Our Projects

Here are some ongoing and past projects.


Bioinformatics for combatting antimicrobial resistance

Antimicrobial resistance (AMR) occurs when pathogens evolve to resist medicines used to treat their infection. WHO has declared it as one of the top health threats to humanity. Our lab, along with our collaborators in SComB and the e-Asia JRP ATTACK-AMR project, is using metagenomics to understand the abundance and diversity of AMR-related genes in hospital wastewaters. Another angle of attack on AMR is phage therapy, an alternative to conventional antibiotics, the heavy and loosely regulated use of which has been exacerbating the AMR crisis. Given that lab experiments to study phages can be costly and tedious, our lab is investigating state-of-the-art machine learning techniques to aid in phage characterization.

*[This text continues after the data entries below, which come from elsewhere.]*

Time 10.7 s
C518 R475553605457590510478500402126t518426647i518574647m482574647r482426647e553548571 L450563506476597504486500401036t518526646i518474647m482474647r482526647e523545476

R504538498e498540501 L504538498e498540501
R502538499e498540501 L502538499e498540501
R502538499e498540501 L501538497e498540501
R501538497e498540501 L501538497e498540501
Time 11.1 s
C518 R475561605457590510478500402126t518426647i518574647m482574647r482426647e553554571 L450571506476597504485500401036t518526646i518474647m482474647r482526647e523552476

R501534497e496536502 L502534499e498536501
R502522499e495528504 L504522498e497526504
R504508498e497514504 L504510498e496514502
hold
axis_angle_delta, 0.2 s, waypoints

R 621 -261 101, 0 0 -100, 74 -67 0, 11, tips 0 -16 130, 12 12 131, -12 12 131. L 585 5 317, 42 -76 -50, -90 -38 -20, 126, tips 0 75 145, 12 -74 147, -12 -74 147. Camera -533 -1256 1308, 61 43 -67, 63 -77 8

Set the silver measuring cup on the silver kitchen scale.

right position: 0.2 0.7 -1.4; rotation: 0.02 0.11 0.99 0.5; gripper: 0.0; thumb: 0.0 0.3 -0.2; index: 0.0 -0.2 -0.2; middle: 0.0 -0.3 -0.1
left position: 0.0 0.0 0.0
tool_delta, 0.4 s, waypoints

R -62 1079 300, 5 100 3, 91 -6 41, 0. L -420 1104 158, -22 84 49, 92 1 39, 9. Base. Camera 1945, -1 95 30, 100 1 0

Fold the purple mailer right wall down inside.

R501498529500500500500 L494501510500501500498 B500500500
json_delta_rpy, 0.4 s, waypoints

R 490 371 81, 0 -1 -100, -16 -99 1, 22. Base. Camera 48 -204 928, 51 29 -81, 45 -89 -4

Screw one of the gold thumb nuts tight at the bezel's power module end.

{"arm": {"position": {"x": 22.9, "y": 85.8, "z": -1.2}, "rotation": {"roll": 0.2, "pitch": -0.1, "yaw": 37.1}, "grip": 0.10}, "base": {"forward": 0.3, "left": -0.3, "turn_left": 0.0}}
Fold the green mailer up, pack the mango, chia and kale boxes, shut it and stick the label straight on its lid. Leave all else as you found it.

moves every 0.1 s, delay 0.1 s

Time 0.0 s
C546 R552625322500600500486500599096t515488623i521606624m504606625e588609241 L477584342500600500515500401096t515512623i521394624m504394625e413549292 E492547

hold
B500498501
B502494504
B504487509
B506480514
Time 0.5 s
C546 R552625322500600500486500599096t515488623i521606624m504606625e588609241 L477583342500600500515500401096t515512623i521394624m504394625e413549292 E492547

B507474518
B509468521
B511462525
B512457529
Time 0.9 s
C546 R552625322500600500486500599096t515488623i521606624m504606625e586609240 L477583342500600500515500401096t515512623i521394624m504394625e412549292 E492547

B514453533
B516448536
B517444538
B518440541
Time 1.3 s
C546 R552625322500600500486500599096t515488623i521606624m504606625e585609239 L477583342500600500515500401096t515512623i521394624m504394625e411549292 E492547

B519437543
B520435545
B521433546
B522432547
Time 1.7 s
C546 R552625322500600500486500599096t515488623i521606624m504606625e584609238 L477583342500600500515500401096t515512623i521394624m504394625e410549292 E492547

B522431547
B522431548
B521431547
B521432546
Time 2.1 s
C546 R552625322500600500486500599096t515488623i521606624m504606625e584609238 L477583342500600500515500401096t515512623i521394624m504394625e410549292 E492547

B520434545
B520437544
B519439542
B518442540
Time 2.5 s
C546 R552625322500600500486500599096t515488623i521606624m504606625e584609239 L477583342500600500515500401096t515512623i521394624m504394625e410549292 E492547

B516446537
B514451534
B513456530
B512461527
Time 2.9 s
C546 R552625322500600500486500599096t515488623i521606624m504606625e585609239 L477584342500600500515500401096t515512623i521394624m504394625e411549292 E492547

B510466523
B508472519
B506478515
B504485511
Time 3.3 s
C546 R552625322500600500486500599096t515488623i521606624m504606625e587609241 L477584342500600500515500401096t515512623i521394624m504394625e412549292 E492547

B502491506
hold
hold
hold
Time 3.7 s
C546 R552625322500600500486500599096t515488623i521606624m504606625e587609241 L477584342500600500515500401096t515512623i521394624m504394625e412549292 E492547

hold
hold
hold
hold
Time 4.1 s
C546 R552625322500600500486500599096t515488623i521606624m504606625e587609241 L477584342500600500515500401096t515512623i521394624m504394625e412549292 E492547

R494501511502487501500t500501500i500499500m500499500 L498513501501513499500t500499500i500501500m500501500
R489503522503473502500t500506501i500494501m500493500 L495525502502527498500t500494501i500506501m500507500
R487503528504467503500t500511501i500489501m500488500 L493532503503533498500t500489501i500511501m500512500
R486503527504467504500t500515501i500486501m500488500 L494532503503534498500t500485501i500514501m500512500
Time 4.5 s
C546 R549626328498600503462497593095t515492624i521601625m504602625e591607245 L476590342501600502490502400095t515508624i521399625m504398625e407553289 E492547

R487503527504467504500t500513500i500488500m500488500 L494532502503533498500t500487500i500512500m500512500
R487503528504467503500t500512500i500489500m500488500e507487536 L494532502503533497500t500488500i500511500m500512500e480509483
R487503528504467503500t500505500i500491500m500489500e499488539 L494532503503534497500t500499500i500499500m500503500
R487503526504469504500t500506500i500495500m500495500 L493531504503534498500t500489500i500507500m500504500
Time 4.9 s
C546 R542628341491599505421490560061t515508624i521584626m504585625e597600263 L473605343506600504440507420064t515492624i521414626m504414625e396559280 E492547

Exploring applications of biological language models

Representing biological sequences as numerical vectors is the first step in building machine learning tools for any bioinformatics task. However, since sequences can be characterized using hundreds of properties, it is difficult to select which features are most likely to be informative. This challenge has motivated the development of biological language models. By learning patterns from large-scale protein databases, these models are able to automatically transform sequences into vectors that have been shown to capture aspects of the “grammar of life.” Our lab has been working on applying these biological language models to important downstream tasks such as predicting phage-host interaction. Check out this paper, this preprint, and some code here and here.

Computational interpretation of genomic regions implicated by genome-wide association studies in rice

Rice feeds half of humanity. The production of rice needs to match human population growth while being environmentally sustainable and climate change-resilient. These challenges have motivated the identification of genetic factors behind agronomically important traits, often using genome-scale techniques such as QTL analysis or genome-wide association studies (GWAS). These studies report regions in the genome that are statistically significant, but they remain short of explaining the biological significance. Our lab has been working on software solutions to gain biological insights on statistically significant genomic sites. Check out this paper, this web app and its source code.

Differential gene expression analysis for non-model organisms

RNA-seq is being increasingly adopted for gene expression studies in a panoply of non-model organisms, with applications spanning the fields of agriculture, aquaculture, ecology, and environment. For organisms that lack a well-annotated reference genome or transcriptome, a conventional RNA-seq data analysis workflow requires constructing a de-novo transcriptome assembly and annotating it against a high-confidence protein database. We propose a shortcut that avoids the computationally demanding assembly process and instead obtains counts for differential expression analysis by directly aligning RNA-seq reads to the high-confidence proteome that would have been otherwise used for annotation. Check out these papers here, here, and here, and these source codes here and here.

Bioinformatics for HIV surveillance

The landscape of molecular surveillance for HIV is undergoing a significant transformation, shifting from the conventional Sanger sequencing approach towards the utilization of modern high-throughput sequencers. This shift has necessitated the construction of bioinformatics pipelines for analyzing the big data output of these sequencers. Our lab is working towards a pipeline that improves accuracy by taking into account the high mutation and recombination rates seen in HIV.

Bioinformatics for cancer genomics

In collaboration with DLSU’s Translational Research and Medicine Unit and St. Luke’s Medical Center, our lab is applying modern multi-omics technologies on commercial cell lines as well as real patient tissues, to investigate regulated cell deaths in the context of colorectal cancer.

Implementing parallel computing for sequence alignment algorithms

Algorithms involving DNA/RNA to DNA/RNA (i.e., sequence alignment) or DNA/RNA to protein (i.e., frame alignment) can be sped up using various parallel computing techniques. Some past projects include alignment algorithms using single instruction multiple data (SIMD) based on x86 AVX instruction sets, or using single instruction multiple threads (SIMT) based on the NVIDIA CUDA platform and customized hardware configuration based on PYNQ Z2 field programmable gate array (FPGA).